Criminal, trouble-maker, thug, failure, drop out … what do all of these descriptions have in common? They all comprise some of the only descriptions I used to think could, or would ever apply to me.
Academic, public speaker, community leader, scholar, university graduate … what do all of these descriptions have in common? They all represent descriptions which I never thought could, or would, ever apply to me.

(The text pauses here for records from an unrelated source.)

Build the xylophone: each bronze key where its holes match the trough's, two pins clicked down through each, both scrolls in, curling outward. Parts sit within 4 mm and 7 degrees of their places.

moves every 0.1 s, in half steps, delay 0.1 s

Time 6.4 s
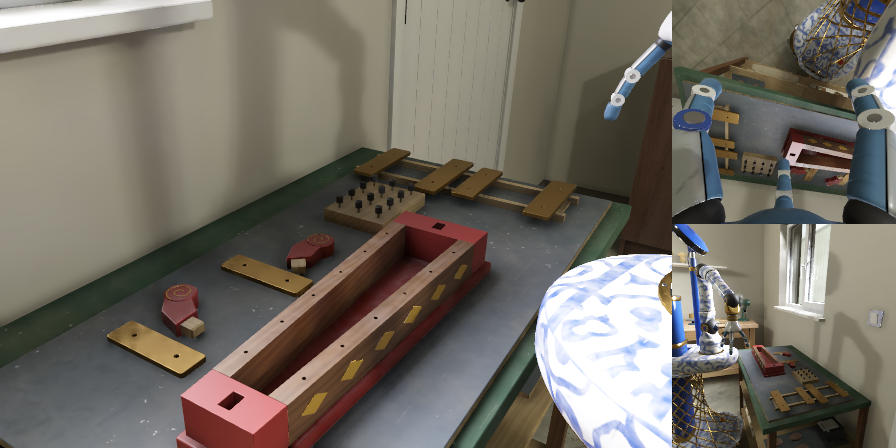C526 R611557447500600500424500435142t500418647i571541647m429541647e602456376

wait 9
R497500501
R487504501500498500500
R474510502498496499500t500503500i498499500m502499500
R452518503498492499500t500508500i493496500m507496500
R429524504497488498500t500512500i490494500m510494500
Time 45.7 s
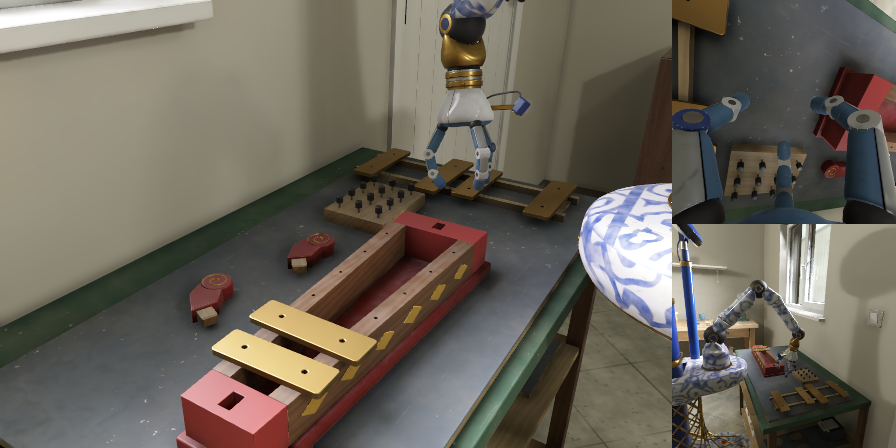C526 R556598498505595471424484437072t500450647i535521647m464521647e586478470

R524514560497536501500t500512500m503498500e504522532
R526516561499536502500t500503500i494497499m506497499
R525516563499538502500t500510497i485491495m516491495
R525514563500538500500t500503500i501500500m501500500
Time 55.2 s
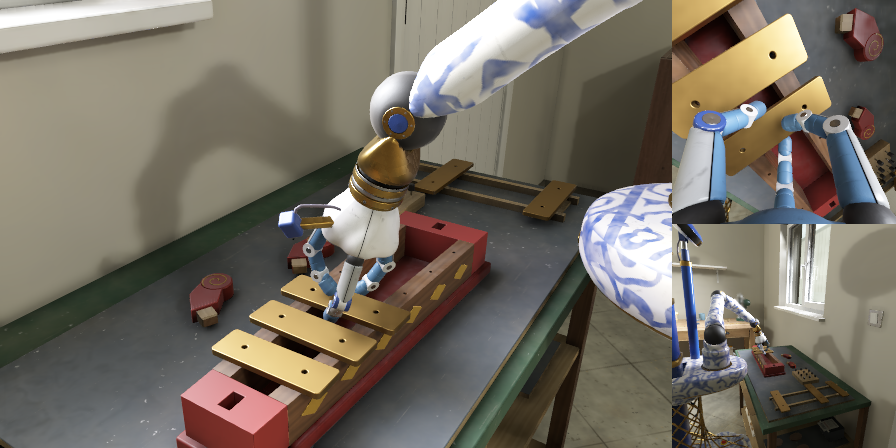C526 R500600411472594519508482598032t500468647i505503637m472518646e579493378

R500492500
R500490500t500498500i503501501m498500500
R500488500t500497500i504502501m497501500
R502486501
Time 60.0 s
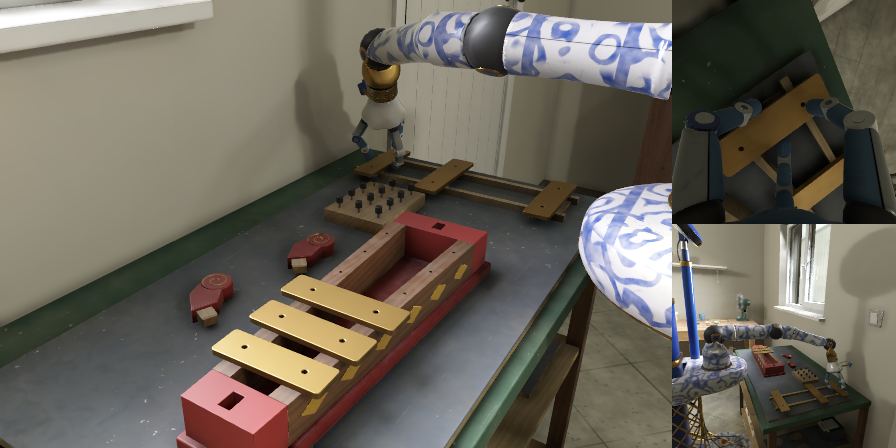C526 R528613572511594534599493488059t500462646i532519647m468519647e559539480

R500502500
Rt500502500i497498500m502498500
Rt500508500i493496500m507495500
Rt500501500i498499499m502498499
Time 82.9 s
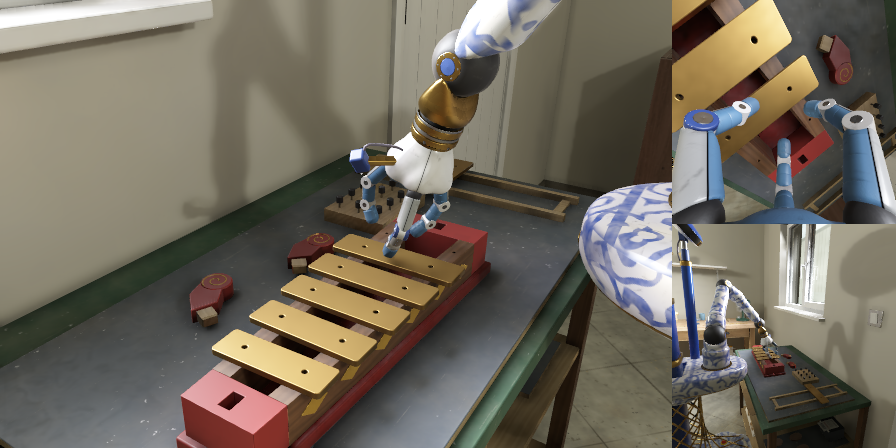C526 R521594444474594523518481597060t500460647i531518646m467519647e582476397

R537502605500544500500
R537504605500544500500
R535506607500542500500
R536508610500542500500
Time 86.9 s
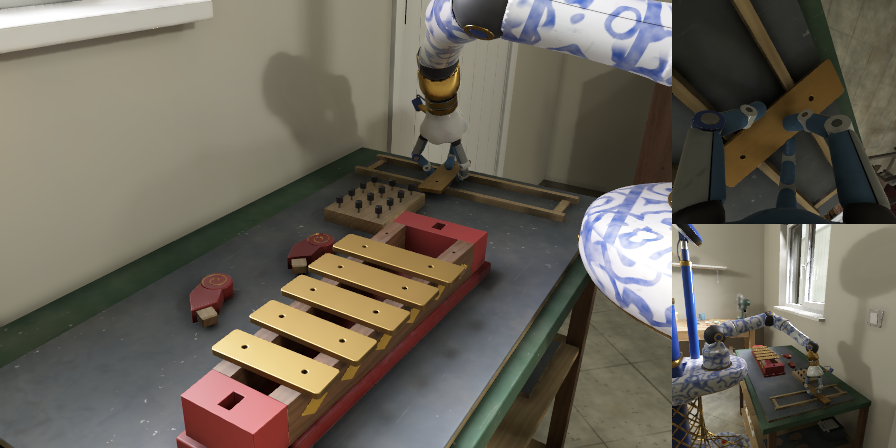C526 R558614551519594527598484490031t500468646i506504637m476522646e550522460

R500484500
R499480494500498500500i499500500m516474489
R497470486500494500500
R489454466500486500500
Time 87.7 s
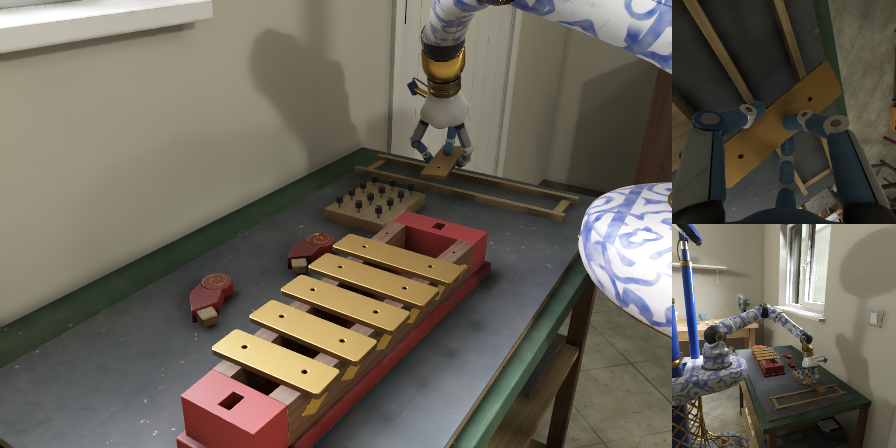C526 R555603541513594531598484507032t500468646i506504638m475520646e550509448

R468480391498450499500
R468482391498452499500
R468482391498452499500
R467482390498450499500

What follows is an intimate account of how I went from the only thing(s) I thought I would ever be to something I thought I would never be, and the pivotal role which my engagement with The Open University (OU) played to that end.
Early days
Growing up for me wasn't all rainbows and unicorns. I was born and raised in the London borough of Hackney, where I lived for pretty much all of my pre-adult life. I had one (older) sibling and I used to see my father occasionally up until I was around six years of age, after which he disappeared; my mother was thus forced to play the role of two parents – which she wasn't the best at managing. I was very bright, even in primary school. I used to receive a lot of praise about this, however, perhaps unbeknownst to many around me, I used to suffer from an acute feeling of loneliness and perhaps what I may in refer to in hindsight as mild depression. I was always a very popular figure, yet I had very few friends and my extra-curricular activities were greatly restricted by my mother. In addition, I found her very difficult, if not impossible, to communicate with for constant fear of getting in trouble, or not being heard out. This meant that expressing my feelings to her were out of the question. Even if I had been able to do so, it would perhaps have been futile as it was clear that we were living in two different realities – she was a first-generation African woman who didn't understand the reality of the world of a young black boy born in the 1990s and growing up in Hackney, facing the various multifaceted challenges associated with doing so.